Il est mesuré sur 50 g de glucides disponibles, ce qui représente une portion irréaliste pour plusieurs aliments. La charge glycémique — l'indice glycémique ajusté à la portion réelle — est plus utile.
Il est mesuré sur des aliments consommés seuls. Presque personne ne consomme une collation de façon isolée, et l'ajout de protéines, de gras ou de fibres modifie considérablement la réponse.

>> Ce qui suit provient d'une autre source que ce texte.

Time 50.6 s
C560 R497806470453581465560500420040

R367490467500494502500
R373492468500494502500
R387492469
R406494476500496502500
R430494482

La variation individuelle est importante. Les études PREDICT ont révélé que différentes personnes présentent des réponses glycémiques nettement différentes à un même repas standardisé, influencées par des facteurs tels que la composition du microbiome intestinal, le moment du repas et le sommeil. Les moyennes de la population t'en disent moins sur ta propre réponse qu'un glucomètre.

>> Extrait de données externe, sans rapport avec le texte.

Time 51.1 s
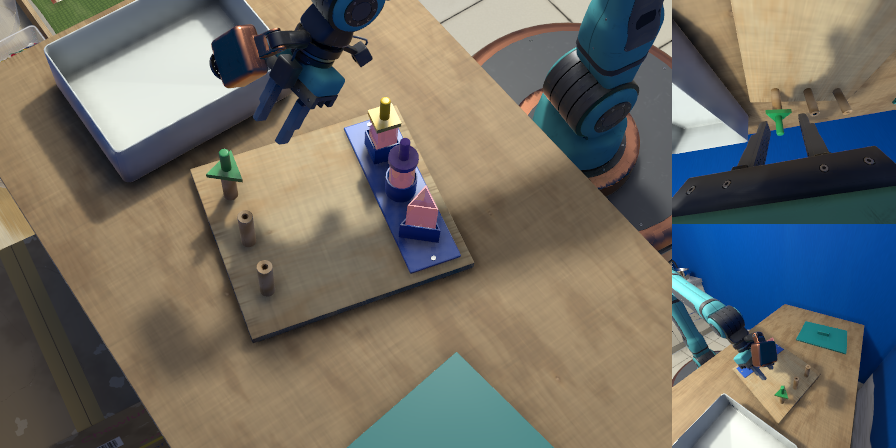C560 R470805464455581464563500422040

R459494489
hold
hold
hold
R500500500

Ce qui nous amène à la solution pratique : si tu as un glucomètre ou un lecteur de glycémie en continu, teste les aliments spécifiques que tu manges régulièrement. Ces données battent n'importe quel indice publié.
Ce qui modère généralement une réponse glycémique
Des éléments raisonnablement bien appuyés par la littérature scientifique :
- Les protéines et le gras accompagnant les glucides — les deux ralentissent la vidange gastrique, ce qui aplatit la courbe. Le gras peut aussi retarder le pic, ce qui compte pour le moment de l'injection d'insuline.

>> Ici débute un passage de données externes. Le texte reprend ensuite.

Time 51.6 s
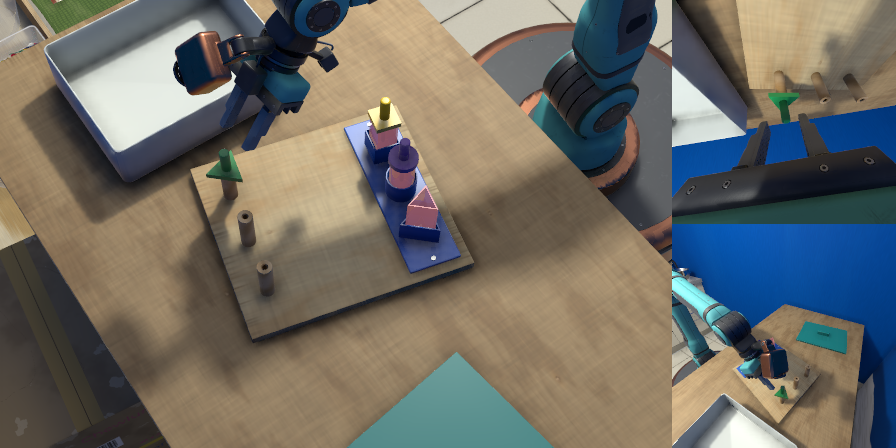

- Les fibres, particulièrement les solubles — elles forment un gel visqueux qui ralentit à la fois la vidange et l'absorption.
- La forme de l'aliment et sa transformation — les grains entiers intacts produisent une réponse plus faible que la farine finement moulue provenant du même grain.
- Marcher après avoir mangé — une activité modeste après le repas réduit significativement l'excursion glycémique. C'est l'une des interventions non alimentaires les mieux documentées.
Comment évaluer n'importe quelle collation, en quatre vérifications
- Glucides disponibles par portion. Le total moins les fibres, et confirme que la portion correspond à ce que tu mangeras réellement.
- Sucres ajoutés. Dans une collation salée, ce chiffre devrait être de 0 g.
- Protéines et fibres présentes ? Les deux modèrent la réponse. Une collation sans l'un ni l'autre n'est qu'une charge de glucides pure.
- Sodium. C'est pertinent parce que l'hypertension accompagne fréquemment le diabète de type 2, et la gestion du risque cardiovasculaire fait partie du portrait global. Le nôtre est de 200 mg, soit 9 % de la valeur quotidienne — ce qui est modéré, mais ne nous permet pas de revendiquer une allégation « faible en sodium ». Détails dans collationner faible en sodium.
Où nos croustilles se situent, factuellement
Par sac de 38 g : 150 calories, 16 g de glucides totaux, 3 g de fibres, 0 g de sucres, 12 g de protéines, 4 g de gras, 200 mg de sodium. Glucides disponibles autour de 13 g.
Ce que nous ne ferons pas, c'est te dire que cela en fait une collation « adaptée au diabète ». C'est une affirmation sur ta physiologie, pas sur notre produit, et le chiffre qui compte est celui que ton propre lecteur affiche. Treize grammes de glucides disponibles accompagnés de 12 g de protéines constituent un ratio raisonnablement favorable — savoir si cela convient à ton plan de gestion est une conversation à avoir avec ton équipe de soins.
Si tu viens de recevoir un diagnostic, Diabète Canada et une consultation avec un(e) diététiste nutritionniste ou un(e) éducateur(trice) agréé(e) en diabète sont les bons points de départ. C'est une meilleure utilisation de ton temps que de lire des blogues de marques, le nôtre inclus.